Prezydent USA Donald Trump (79) przedstawia radykalną propozycję walki z przestępczością w Waszyngtonie, D.C. Jego najnowsza inicjatywa wymaga kary śmierci za każde morderstwo popełnione w stolicy USA. Jest to bezprecedensowy krok w ramach jego twardej polityki zwalczania przestępczości. Jak informuje portal Bild.de, prezydent ogłosił swój zamiar podczas wtorkowego posiedzenia gabinetu.

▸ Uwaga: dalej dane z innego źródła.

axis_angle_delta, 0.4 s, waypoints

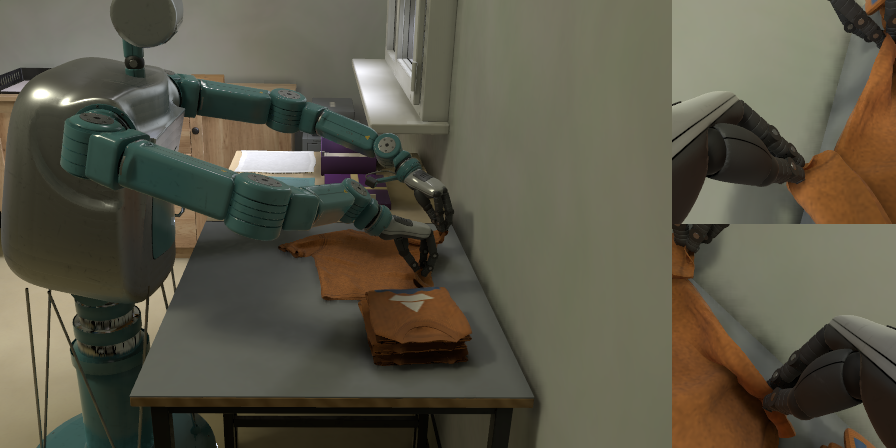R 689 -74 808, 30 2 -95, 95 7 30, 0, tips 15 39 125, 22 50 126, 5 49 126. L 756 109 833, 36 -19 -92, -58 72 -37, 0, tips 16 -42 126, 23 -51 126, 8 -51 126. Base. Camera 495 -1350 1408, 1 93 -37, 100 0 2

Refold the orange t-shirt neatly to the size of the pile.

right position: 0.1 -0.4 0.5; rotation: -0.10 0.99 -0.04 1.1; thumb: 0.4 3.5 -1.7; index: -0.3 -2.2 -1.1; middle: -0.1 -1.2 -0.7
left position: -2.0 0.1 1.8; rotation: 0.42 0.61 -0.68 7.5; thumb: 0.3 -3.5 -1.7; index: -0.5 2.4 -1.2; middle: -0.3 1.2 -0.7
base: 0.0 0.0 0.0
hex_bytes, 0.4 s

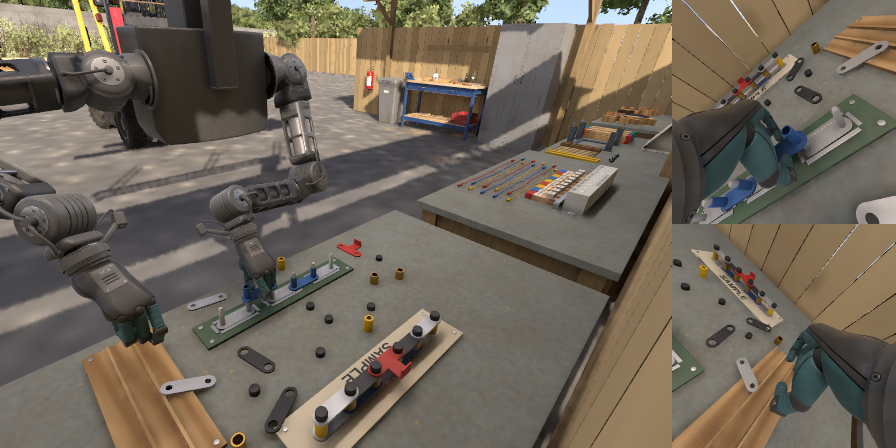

Kontrowersyjny plan z niejasną przyszłością
Trump streszcza swoją propozycję w zręcznym sloganie 'capital, capital punishment’ (stolica, kara główna). Obecne prawodawstwo zezwala na żądanie kary śmierci tylko w specyficznych przypadkach przestępstw federalnych, na przykład terroryzmu. Ponadto ława przysięgłych złożona ze zwykłych obywateli musi wyrazić zgodę na tę karę – co w Waszyngtonie jest często problematyczne ze względu na ogólny sprzeciw społeczeństwa wobec kary śmierci.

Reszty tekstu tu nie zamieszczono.